AUTHOR’S NOTE – You’re reading the HTML version of a chapter from the book Building Accessible Websites (ISBN 0-7357-1150-X). Copyright © Joe Clark, 2002 (about the author). All rights reserved. ¶ Back to Contents
You now have world-class accessibility knowledge. You border on guru status. You’re just super.
The rest of the world, however, is not.
In so very many cases, the Web accessibility techniques I have presented in this book are retrofits, workarounds, kludges. Accessibility can be made practicable, yes. You know how to do that in spades right now. Yet it is difficult to make accessibility elegant. We will need to invent entire new technologies to reach that goal. And an entire new discipline of accessibility training will need to be brought into the world.
Over and over in this book, tediously, inescapably, we have faced the Sisyphean burden of rejiggering Websites designed for random access by the naked eye into some kind of half-arsed compatibility with devices that read sequentially. Quite simply, much of the content on Websites is made to be ignored most of the time, but it is impossible to ignore part of something when that something is presented to you in its entirety as a stream of computerized yammering from a screen reader.
We have been more or less successful in our efforts. With techniques like skipping navigation and moving from one well-labeled table cell to another, it is quite possible to read, understand, and enjoy a Web page with minimum fuss, even via screen reader or Braille.
But let’s be frank here.

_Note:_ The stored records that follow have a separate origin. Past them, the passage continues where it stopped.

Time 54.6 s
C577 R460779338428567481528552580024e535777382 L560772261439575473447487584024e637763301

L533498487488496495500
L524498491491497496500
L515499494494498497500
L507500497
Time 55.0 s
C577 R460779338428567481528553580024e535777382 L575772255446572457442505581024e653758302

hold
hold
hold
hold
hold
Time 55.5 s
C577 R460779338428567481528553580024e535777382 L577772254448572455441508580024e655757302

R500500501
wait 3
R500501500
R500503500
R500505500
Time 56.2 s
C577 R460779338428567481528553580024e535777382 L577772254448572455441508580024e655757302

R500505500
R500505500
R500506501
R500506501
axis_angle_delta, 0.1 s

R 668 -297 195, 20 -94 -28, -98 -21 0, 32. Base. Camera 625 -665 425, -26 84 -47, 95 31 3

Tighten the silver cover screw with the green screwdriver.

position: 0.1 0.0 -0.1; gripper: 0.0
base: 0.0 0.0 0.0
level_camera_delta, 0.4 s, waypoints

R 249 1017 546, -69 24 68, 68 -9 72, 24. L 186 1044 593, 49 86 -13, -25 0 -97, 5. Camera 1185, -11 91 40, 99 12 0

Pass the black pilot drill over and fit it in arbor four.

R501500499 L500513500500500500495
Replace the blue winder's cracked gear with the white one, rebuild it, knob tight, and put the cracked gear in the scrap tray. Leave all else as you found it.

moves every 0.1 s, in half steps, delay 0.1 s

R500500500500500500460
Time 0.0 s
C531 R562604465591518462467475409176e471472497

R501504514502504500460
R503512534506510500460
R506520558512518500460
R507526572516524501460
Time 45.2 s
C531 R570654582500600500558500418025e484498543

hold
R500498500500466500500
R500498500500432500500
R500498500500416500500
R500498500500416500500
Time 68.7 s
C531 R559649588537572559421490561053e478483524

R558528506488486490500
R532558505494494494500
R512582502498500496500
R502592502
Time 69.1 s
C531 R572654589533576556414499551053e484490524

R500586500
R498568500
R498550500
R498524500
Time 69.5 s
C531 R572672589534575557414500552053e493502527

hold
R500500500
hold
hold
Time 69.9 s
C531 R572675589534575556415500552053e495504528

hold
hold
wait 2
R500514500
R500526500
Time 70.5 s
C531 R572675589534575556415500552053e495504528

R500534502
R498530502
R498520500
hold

We may have achieved practical or passable accessibility, but what we have not achieved is elegance. What we have done, in effect, is to focus a camera at a stageplay and pretend the result is cinema.
How can we create Websites that look appropriate for nondisabled users of graphical browsers (containing within themselves basic accessibility features) and parallel Websites offering the same or analogous information that are optimized for screen-reader or Braille access?
Our challenge is simple to express but onerous to achieve: Shoving all navigation to the bottom of the document, leaving “content” and possibly search facilities up top. Which would you rather hear first?
Setting Braille aside, in effect we are faced with the dilemma of asking visual Web designers and Web programmers to create audio interfaces – a means of interacting with a computer system through sound. In practice, this really means sound output and not input, but that isn’t different in principle from the graphical Web: The Web may communicate with you through visual output, but you don’t communicate with the Web through visual input.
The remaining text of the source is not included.